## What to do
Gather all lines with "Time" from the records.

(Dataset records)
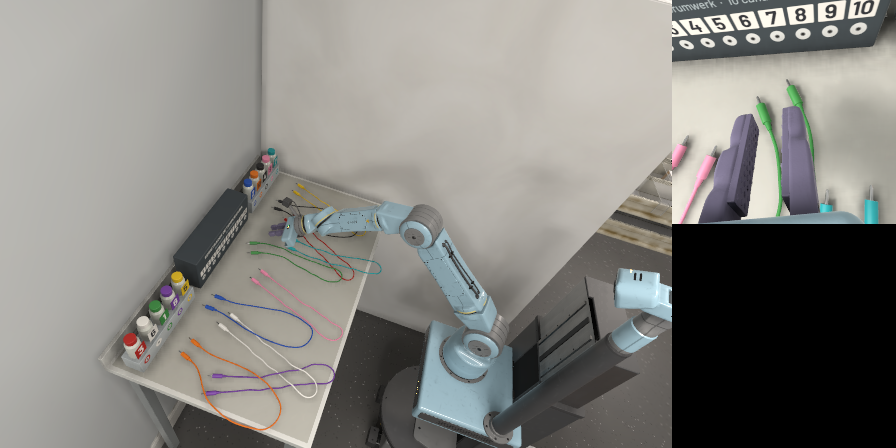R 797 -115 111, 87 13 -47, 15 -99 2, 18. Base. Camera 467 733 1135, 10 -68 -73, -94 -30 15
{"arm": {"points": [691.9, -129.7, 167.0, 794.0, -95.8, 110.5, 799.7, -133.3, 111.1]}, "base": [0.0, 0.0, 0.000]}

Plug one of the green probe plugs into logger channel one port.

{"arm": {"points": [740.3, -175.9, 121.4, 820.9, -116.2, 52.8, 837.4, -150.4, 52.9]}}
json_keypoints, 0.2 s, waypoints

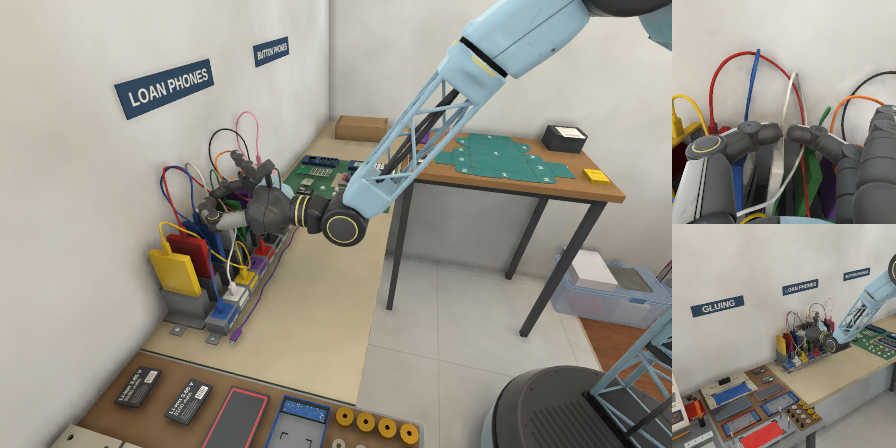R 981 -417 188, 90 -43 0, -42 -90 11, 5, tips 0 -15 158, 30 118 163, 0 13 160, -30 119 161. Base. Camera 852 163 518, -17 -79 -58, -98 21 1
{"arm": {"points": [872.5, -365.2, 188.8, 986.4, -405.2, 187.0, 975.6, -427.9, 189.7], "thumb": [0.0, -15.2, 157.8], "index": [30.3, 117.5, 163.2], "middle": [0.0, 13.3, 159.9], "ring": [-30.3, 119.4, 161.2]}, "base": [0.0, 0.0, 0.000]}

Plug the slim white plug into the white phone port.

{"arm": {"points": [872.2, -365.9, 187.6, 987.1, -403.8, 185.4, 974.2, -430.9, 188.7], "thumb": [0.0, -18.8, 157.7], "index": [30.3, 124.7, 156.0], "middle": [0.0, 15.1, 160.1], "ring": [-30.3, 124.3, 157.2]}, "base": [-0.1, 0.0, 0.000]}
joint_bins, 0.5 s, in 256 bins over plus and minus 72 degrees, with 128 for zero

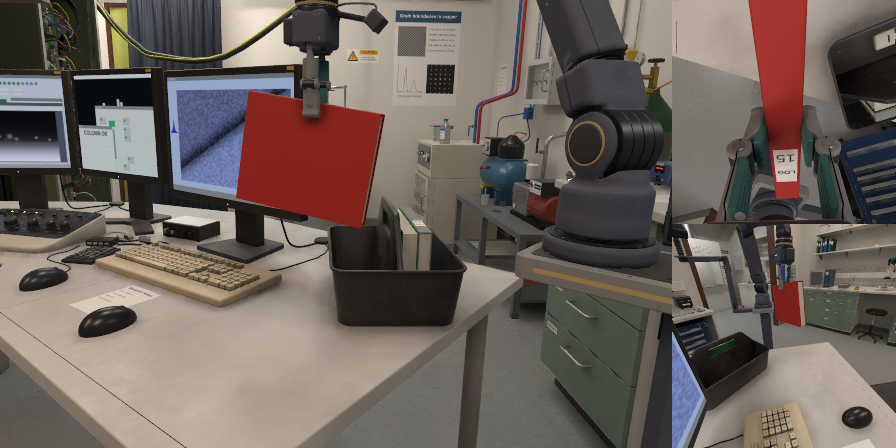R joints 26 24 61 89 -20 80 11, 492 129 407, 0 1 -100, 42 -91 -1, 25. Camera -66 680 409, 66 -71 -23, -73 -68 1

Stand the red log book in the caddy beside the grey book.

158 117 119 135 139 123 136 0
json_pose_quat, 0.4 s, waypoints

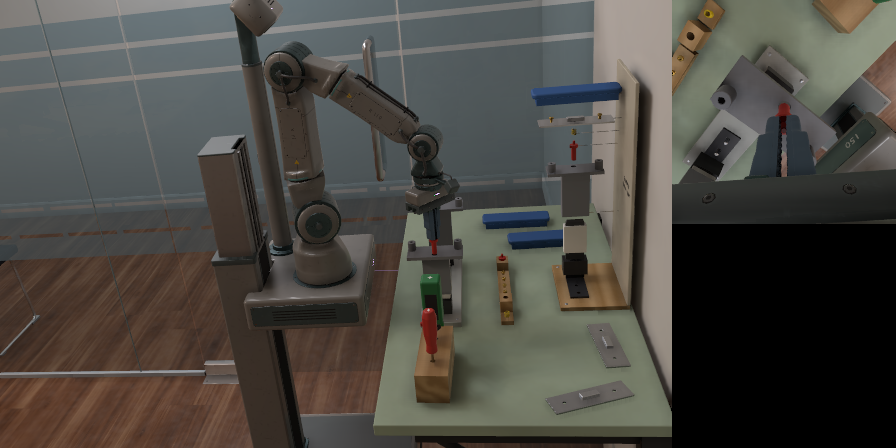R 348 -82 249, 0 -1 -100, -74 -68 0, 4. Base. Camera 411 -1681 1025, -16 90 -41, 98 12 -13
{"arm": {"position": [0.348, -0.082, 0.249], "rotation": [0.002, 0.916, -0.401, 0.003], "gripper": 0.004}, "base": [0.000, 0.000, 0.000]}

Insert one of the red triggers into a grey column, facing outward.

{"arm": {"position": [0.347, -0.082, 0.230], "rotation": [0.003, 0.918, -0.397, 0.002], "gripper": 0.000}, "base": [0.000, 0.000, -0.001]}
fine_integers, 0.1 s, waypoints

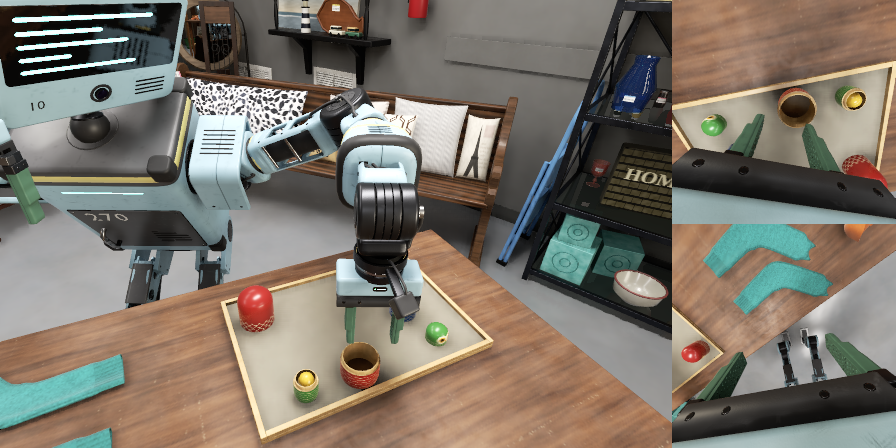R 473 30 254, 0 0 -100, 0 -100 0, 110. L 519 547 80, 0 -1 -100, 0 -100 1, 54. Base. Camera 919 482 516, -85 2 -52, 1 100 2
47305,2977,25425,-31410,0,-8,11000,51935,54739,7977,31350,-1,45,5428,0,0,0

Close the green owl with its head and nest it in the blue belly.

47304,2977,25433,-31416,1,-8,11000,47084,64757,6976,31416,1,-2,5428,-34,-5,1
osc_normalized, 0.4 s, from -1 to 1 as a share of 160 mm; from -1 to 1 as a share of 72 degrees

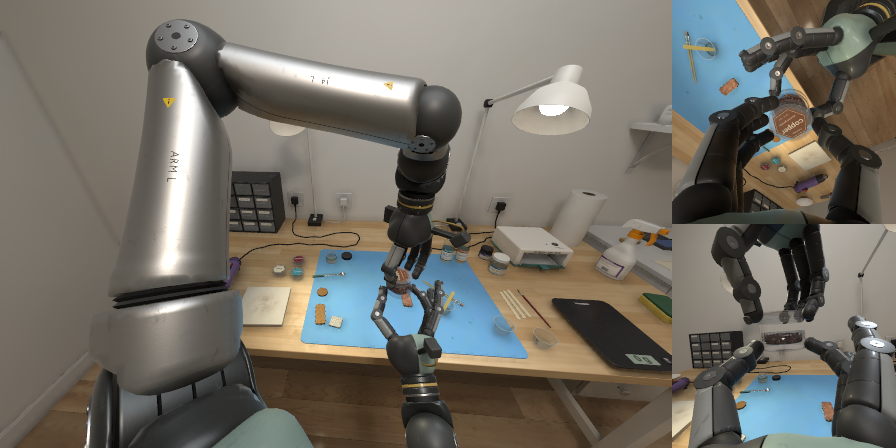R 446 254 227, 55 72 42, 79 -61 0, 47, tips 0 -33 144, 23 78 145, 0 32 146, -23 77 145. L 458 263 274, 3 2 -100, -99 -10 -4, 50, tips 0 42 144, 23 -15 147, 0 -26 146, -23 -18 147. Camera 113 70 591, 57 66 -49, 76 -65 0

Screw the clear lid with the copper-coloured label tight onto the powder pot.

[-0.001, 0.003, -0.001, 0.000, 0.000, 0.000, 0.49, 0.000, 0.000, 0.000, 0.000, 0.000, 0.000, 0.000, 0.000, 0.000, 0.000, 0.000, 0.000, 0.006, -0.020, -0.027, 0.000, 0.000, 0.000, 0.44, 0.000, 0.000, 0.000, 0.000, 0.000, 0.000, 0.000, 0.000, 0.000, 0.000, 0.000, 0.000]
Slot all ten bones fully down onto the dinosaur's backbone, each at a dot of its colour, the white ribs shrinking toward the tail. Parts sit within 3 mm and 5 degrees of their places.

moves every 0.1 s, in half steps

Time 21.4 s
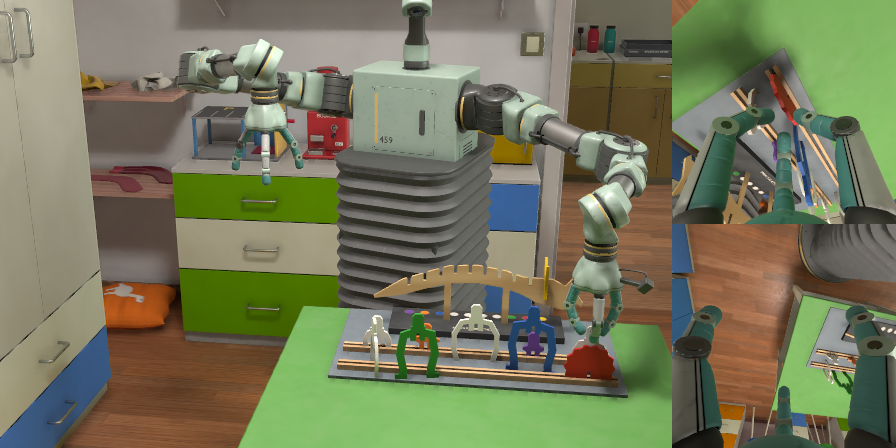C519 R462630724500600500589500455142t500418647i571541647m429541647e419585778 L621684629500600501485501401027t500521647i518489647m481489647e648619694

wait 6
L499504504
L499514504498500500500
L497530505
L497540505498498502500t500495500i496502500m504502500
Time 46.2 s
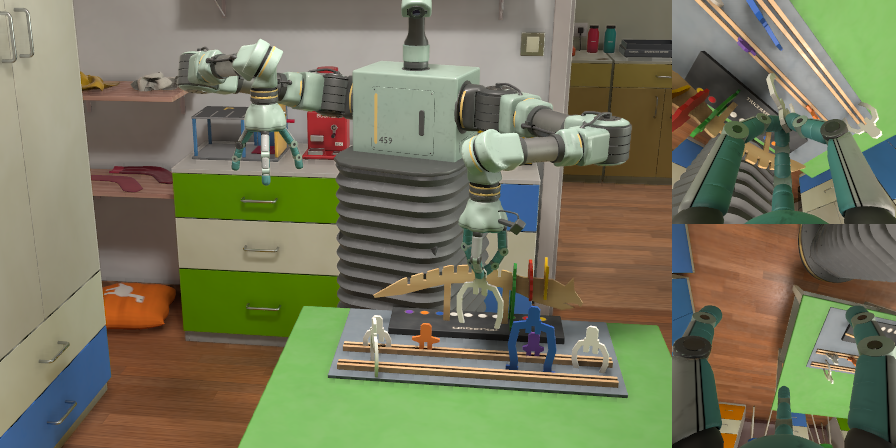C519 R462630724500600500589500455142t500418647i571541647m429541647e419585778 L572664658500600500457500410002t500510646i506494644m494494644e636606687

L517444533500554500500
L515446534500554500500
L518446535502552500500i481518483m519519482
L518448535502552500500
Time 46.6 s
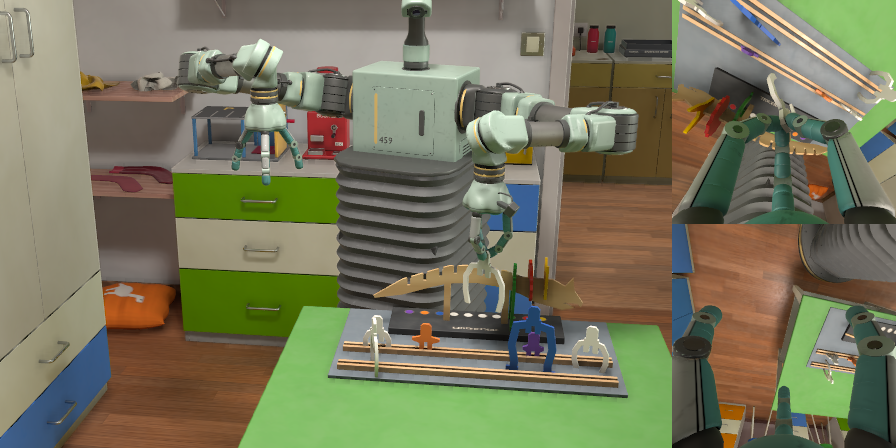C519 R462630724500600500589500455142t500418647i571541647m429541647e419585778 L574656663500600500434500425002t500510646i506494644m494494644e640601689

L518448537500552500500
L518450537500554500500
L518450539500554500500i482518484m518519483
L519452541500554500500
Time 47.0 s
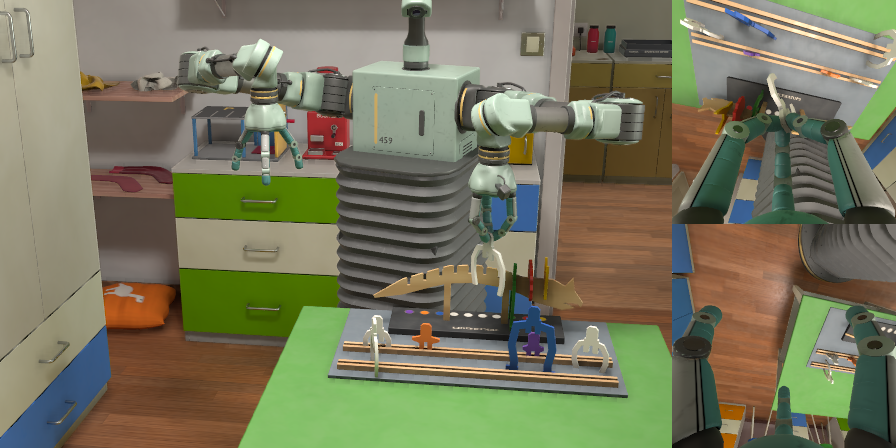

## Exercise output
Time 21.4 s
Time 46.2 s
Time 46.6 s
Time 47.0 s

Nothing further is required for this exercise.